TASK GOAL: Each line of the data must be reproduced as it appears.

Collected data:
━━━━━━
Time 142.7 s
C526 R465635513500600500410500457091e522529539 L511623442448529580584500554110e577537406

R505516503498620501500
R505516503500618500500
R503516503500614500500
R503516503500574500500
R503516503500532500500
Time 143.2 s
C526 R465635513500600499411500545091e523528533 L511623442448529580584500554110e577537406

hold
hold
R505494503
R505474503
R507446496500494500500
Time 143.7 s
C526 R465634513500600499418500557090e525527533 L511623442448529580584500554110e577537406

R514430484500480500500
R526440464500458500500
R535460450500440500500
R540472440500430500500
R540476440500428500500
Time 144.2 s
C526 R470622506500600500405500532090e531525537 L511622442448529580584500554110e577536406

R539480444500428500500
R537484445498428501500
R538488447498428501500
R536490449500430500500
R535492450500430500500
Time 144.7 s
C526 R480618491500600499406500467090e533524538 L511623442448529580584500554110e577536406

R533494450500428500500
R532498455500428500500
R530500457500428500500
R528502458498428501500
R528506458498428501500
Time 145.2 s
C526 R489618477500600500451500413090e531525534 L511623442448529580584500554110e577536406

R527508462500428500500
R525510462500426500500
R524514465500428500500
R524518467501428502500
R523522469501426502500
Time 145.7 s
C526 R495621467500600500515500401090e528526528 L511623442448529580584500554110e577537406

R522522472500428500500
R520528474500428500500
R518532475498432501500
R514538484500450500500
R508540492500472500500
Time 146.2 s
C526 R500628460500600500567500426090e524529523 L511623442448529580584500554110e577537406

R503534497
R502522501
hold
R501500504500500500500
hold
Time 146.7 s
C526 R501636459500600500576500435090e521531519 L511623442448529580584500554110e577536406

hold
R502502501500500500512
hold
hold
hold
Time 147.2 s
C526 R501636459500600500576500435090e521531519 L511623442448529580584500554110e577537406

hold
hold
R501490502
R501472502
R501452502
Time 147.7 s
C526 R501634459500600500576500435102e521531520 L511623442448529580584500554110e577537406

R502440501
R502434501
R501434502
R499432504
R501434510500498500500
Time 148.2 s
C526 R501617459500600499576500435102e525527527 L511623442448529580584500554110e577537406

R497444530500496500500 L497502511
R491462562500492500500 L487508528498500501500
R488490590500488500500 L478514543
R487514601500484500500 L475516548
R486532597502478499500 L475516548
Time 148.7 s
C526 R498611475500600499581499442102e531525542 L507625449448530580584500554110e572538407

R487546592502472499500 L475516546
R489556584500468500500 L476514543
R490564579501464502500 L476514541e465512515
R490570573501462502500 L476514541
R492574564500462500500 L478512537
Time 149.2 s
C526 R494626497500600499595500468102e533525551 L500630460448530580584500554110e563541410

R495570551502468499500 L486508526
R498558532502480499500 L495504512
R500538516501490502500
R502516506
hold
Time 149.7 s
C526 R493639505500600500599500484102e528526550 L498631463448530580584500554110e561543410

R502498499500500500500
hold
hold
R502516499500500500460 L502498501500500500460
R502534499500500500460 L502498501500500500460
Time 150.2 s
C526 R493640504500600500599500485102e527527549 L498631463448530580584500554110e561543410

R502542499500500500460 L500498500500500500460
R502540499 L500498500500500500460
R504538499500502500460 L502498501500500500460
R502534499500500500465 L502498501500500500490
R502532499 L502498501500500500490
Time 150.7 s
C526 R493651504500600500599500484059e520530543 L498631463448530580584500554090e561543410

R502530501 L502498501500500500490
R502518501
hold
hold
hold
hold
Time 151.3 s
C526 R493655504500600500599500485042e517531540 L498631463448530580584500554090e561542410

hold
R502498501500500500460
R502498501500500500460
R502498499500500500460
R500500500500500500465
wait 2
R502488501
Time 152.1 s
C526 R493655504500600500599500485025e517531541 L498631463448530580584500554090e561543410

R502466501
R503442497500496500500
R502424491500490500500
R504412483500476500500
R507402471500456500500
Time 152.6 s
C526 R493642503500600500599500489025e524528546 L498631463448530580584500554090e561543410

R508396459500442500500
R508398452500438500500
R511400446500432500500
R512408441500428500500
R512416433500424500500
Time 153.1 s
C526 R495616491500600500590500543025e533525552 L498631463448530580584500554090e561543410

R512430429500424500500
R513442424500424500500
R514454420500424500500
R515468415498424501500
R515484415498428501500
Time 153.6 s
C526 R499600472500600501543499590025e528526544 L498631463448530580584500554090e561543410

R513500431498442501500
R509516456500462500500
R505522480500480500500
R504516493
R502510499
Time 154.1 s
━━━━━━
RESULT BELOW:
Time 142.7 s
C526 R465635513500600500410500457091e522529539 L511623442448529580584500554110e577537406

R505516503498620501500
R505516503500618500500
R503516503500614500500
R503516503500574500500
R503516503500532500500
Time 143.2 s
C526 R465635513500600499411500545091e523528533 L511623442448529580584500554110e577537406

hold
hold
R505494503
R505474503
R507446496500494500500
Time 143.7 s
C526 R465634513500600499418500557090e525527533 L511623442448529580584500554110e577537406

R514430484500480500500
R526440464500458500500
R535460450500440500500
R540472440500430500500
R540476440500428500500
Time 144.2 s
C526 R470622506500600500405500532090e531525537 L511622442448529580584500554110e577536406

R539480444500428500500
R537484445498428501500
R538488447498428501500
R536490449500430500500
R535492450500430500500
Time 144.7 s
C526 R480618491500600499406500467090e533524538 L511623442448529580584500554110e577536406

R533494450500428500500
R532498455500428500500
R530500457500428500500
R528502458498428501500
R528506458498428501500
Time 145.2 s
C526 R489618477500600500451500413090e531525534 L511623442448529580584500554110e577536406

R527508462500428500500
R525510462500426500500
R524514465500428500500
R524518467501428502500
R523522469501426502500
Time 145.7 s
C526 R495621467500600500515500401090e528526528 L511623442448529580584500554110e577537406

R522522472500428500500
R520528474500428500500
R518532475498432501500
R514538484500450500500
R508540492500472500500
Time 146.2 s
C526 R500628460500600500567500426090e524529523 L511623442448529580584500554110e577537406

R503534497
R502522501
hold
R501500504500500500500
hold
Time 146.7 s
C526 R501636459500600500576500435090e521531519 L511623442448529580584500554110e577536406

hold
R502502501500500500512
hold
hold
hold
Time 147.2 s
C526 R501636459500600500576500435090e521531519 L511623442448529580584500554110e577537406

hold
hold
R501490502
R501472502
R501452502
Time 147.7 s
C526 R501634459500600500576500435102e521531520 L511623442448529580584500554110e577537406

R502440501
R502434501
R501434502
R499432504
R501434510500498500500
Time 148.2 s
C526 R501617459500600499576500435102e525527527 L511623442448529580584500554110e577537406

R497444530500496500500 L497502511
R491462562500492500500 L487508528498500501500
R488490590500488500500 L478514543
R487514601500484500500 L475516548
R486532597502478499500 L475516548
Time 148.7 s
C526 R498611475500600499581499442102e531525542 L507625449448530580584500554110e572538407

R487546592502472499500 L475516546
R489556584500468500500 L476514543
R490564579501464502500 L476514541e465512515
R490570573501462502500 L476514541
R492574564500462500500 L478512537
Time 149.2 s
C526 R494626497500600499595500468102e533525551 L500630460448530580584500554110e563541410

R495570551502468499500 L486508526
R498558532502480499500 L495504512
R500538516501490502500
R502516506
hold
Time 149.7 s
C526 R493639505500600500599500484102e528526550 L498631463448530580584500554110e561543410

R502498499500500500500
hold
hold
R502516499500500500460 L502498501500500500460
R502534499500500500460 L502498501500500500460
Time 150.2 s
C526 R493640504500600500599500485102e527527549 L498631463448530580584500554110e561543410

R502542499500500500460 L500498500500500500460
R502540499 L500498500500500500460
R504538499500502500460 L502498501500500500460
R502534499500500500465 L502498501500500500490
R502532499 L502498501500500500490
Time 150.7 s
C526 R493651504500600500599500484059e520530543 L498631463448530580584500554090e561543410

R502530501 L502498501500500500490
R502518501
hold
hold
hold
hold
Time 151.3 s
C526 R493655504500600500599500485042e517531540 L498631463448530580584500554090e561542410

hold
R502498501500500500460
R502498501500500500460
R502498499500500500460
R500500500500500500465
wait 2
R502488501
Time 152.1 s
C526 R493655504500600500599500485025e517531541 L498631463448530580584500554090e561543410

R502466501
R503442497500496500500
R502424491500490500500
R504412483500476500500
R507402471500456500500
Time 152.6 s
C526 R493642503500600500599500489025e524528546 L498631463448530580584500554090e561543410

R508396459500442500500
R508398452500438500500
R511400446500432500500
R512408441500428500500
R512416433500424500500
Time 153.1 s
C526 R495616491500600500590500543025e533525552 L498631463448530580584500554090e561543410

R512430429500424500500
R513442424500424500500
R514454420500424500500
R515468415498424501500
R515484415498428501500
Time 153.6 s
C526 R499600472500600501543499590025e528526544 L498631463448530580584500554090e561543410

R513500431498442501500
R509516456500462500500
R505522480500480500500
R504516493
R502510499
Time 154.1 s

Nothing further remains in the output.